Nuclear war is cute and funny

Here’s a creepy bit of copypasta i found crossposted on the MGTOW subreddit and the incel-infested Black Pill Club site. It’s a little apocalyptic fantasy envisioning some variety of “WW3” tearing down our allegedly lady-dominated society and putting “strong men” in charge again.

“We need WW3/something really devastating so strong men can take back western society,” the post begins.

Its no secret that western society (so far, its likely that other the rest of the world will be feminist soon as well) has been ruined by feminism and all sorts of degeneracy.

Ah, “degeneracy,” that favorite Nazi dogwhistle.

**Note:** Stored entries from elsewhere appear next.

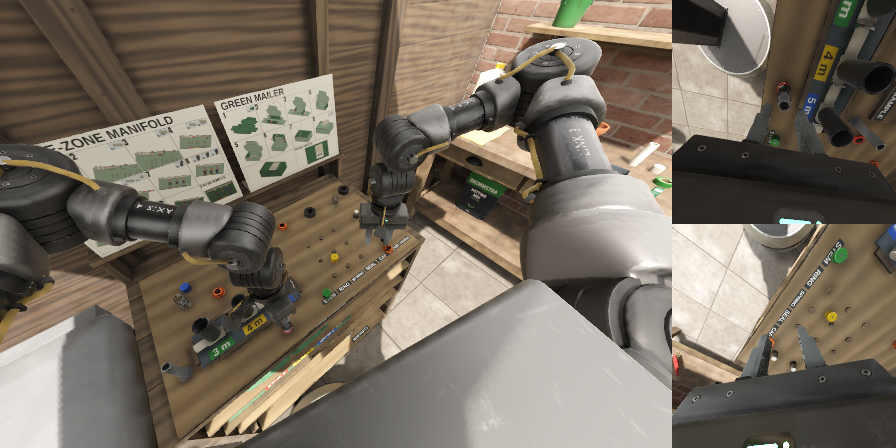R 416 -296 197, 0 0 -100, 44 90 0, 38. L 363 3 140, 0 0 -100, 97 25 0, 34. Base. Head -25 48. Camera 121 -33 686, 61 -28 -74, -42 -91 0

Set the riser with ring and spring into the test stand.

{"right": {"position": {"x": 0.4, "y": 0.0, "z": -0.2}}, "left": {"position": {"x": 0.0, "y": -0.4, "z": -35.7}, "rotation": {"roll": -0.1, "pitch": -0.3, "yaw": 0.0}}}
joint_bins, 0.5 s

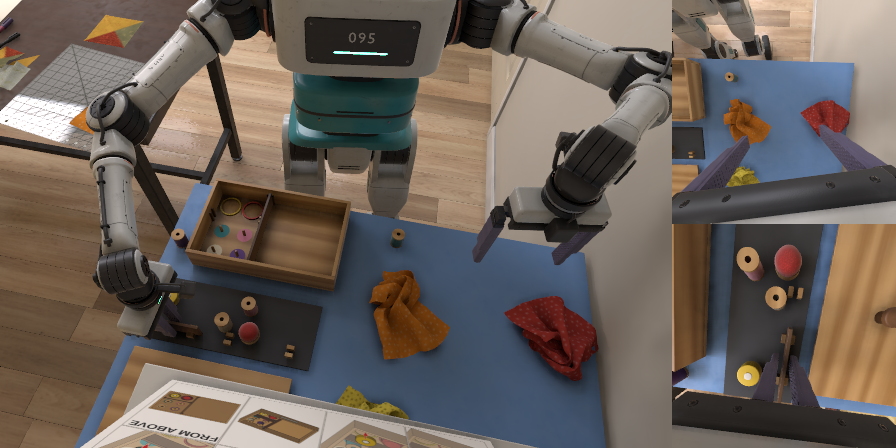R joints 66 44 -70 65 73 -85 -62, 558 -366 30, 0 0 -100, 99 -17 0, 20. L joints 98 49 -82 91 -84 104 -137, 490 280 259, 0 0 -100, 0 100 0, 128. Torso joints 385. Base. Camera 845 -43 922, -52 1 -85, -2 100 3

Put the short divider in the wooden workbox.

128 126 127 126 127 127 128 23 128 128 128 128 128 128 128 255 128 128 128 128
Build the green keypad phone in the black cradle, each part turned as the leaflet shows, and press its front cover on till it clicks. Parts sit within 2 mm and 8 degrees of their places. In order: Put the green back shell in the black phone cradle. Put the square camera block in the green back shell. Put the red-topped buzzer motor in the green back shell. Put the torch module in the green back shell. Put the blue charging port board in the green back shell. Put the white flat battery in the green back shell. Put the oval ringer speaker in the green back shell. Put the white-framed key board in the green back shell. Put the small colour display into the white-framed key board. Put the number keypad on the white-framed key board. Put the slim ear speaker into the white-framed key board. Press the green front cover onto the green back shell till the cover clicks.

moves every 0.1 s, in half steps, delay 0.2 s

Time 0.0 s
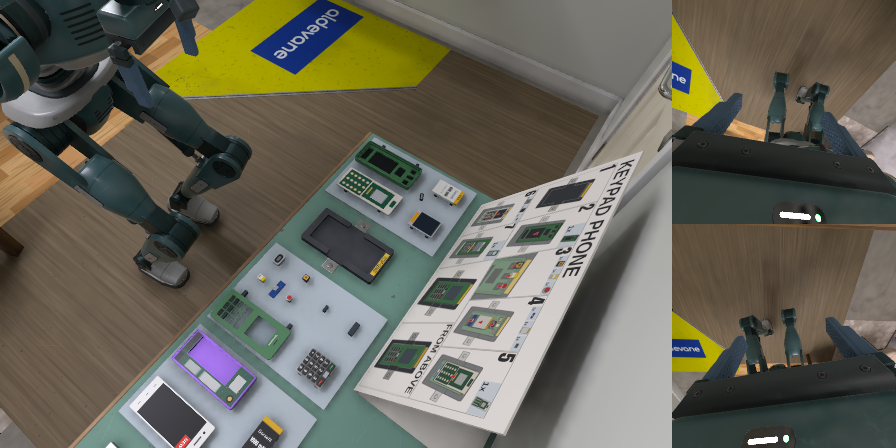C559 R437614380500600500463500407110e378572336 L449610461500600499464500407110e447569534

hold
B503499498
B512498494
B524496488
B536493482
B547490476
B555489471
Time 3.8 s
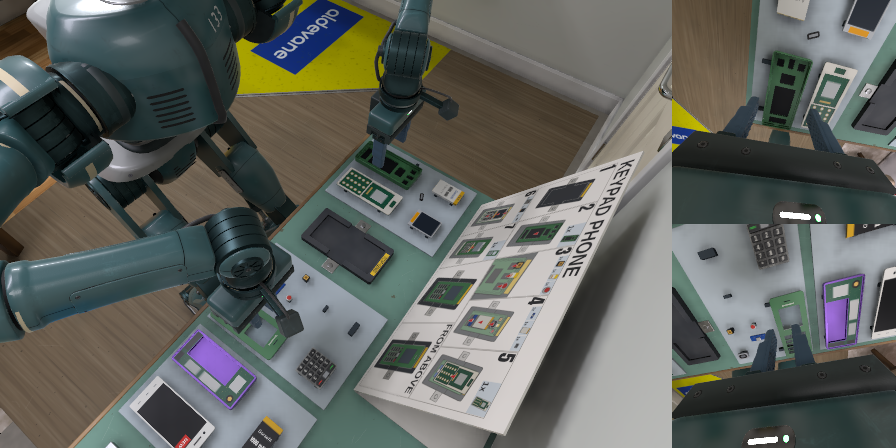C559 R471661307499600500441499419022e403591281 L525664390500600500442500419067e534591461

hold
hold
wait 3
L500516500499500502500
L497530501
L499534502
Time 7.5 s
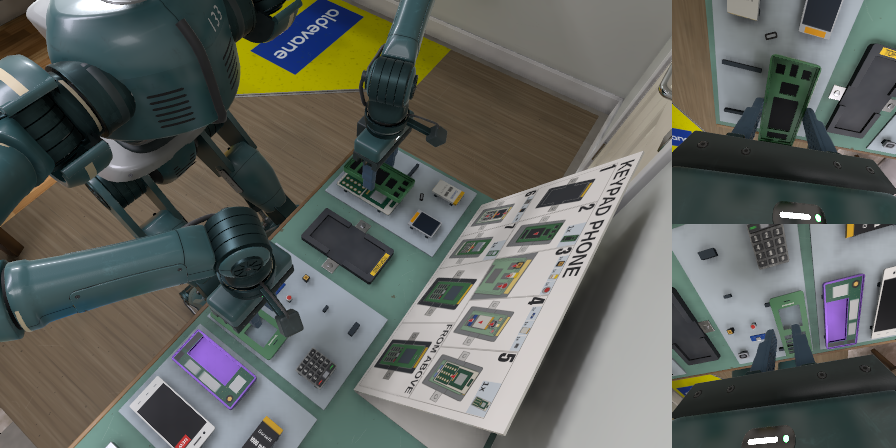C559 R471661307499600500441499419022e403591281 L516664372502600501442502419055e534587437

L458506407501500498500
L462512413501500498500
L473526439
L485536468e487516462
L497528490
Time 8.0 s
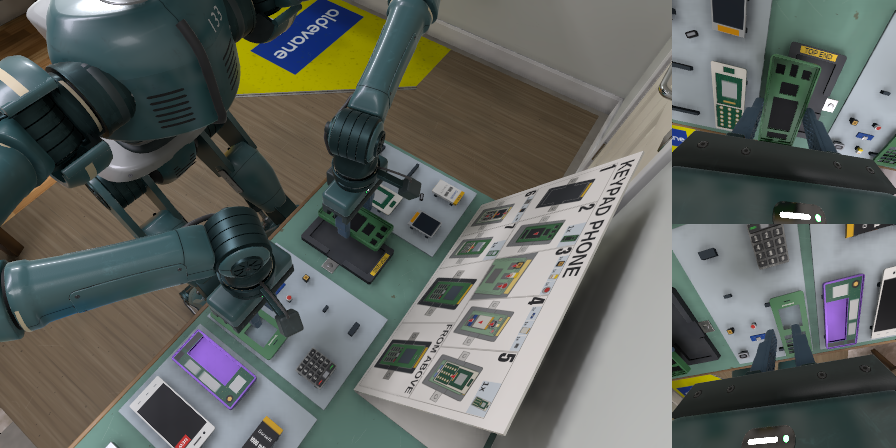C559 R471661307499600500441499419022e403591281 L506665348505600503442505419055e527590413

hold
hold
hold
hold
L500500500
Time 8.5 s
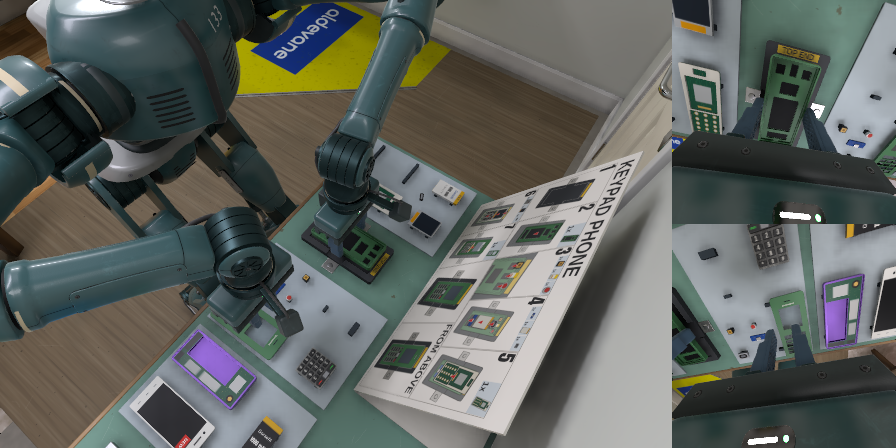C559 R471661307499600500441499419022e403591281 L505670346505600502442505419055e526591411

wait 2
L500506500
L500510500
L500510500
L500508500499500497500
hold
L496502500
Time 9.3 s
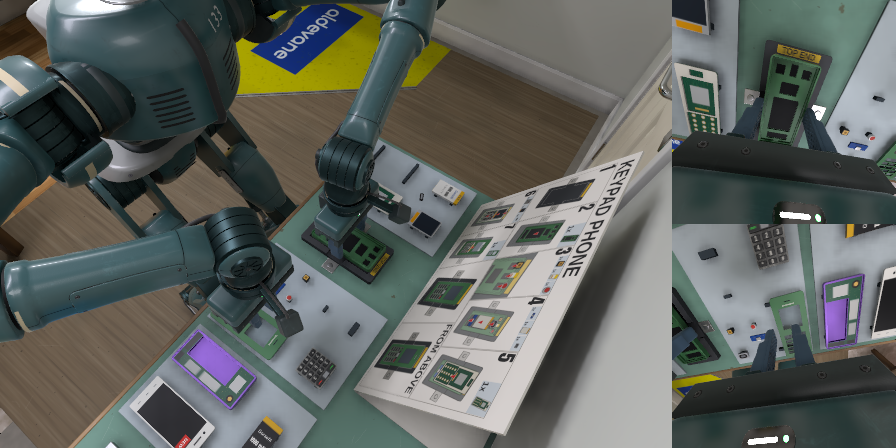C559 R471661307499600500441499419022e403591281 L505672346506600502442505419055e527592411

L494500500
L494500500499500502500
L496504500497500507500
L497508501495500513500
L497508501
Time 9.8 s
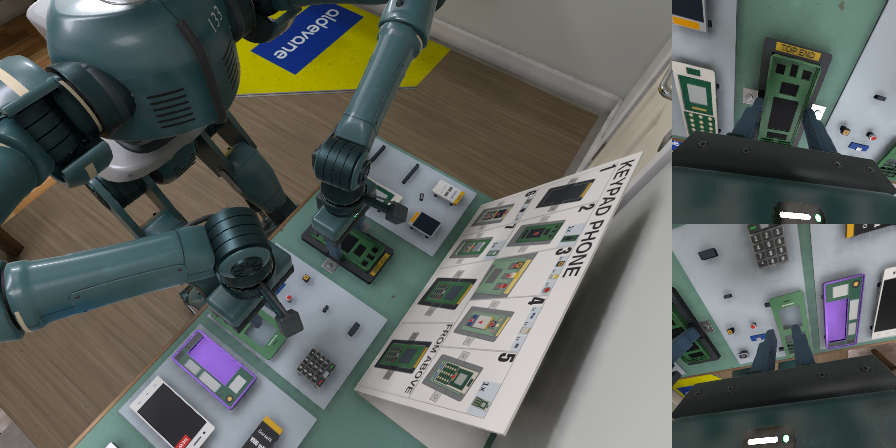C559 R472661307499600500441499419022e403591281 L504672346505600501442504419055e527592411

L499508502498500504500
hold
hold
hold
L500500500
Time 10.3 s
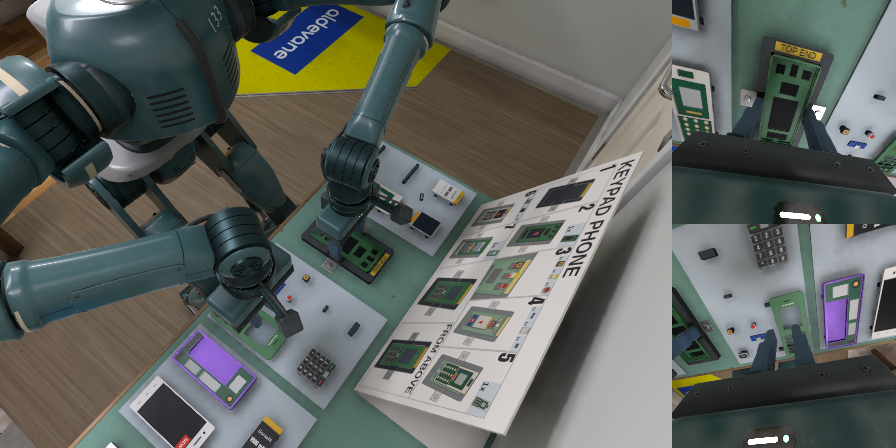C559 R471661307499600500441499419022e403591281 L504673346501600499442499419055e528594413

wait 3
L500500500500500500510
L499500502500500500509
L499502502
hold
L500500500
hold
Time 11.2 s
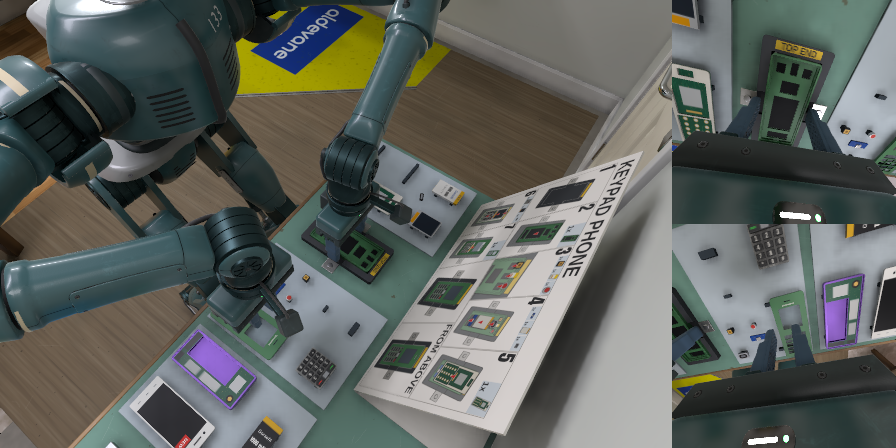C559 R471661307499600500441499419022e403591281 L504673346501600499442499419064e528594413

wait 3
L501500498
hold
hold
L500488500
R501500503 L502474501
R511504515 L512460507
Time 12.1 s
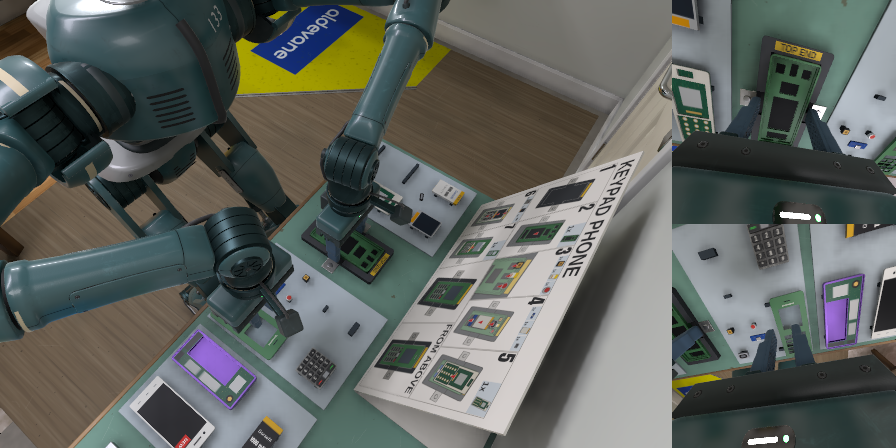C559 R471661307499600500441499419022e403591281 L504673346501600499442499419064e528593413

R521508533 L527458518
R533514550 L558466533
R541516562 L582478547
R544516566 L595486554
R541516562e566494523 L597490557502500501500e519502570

Men, especially straight white men are villified and get no respect. Everything is blamed on the “evil” patriachy. Lots of men are brainwashed into believe the whole women being oppressed narrative. I won’t even get into the lgbt+ degenerate bs here.

People are ungrateful to men who build and made the US and in general the west so powerful.

WE HUNTED THE MAMMOTH, er, sorry, “built and made the US” to feed you!

And things will only get worse. We have had it too easy in the west so people in the past few decades (and now with social media it has only gotten worse) became focused on dumb shit like feminism.

We’re living in the midst of a pandemic that has already killed more than ten times the number of Americans who died in Vietnam. Fascism is on the rise worldwide. I’m not sure things are quite so “easy” as you think unless you live a pretty cosseted life.

We need real problems, maybe WW3 or something else that is devastating so people grow up and appreciate men again

You really think you’re the grown up in this scenario? You live in a fantasy land.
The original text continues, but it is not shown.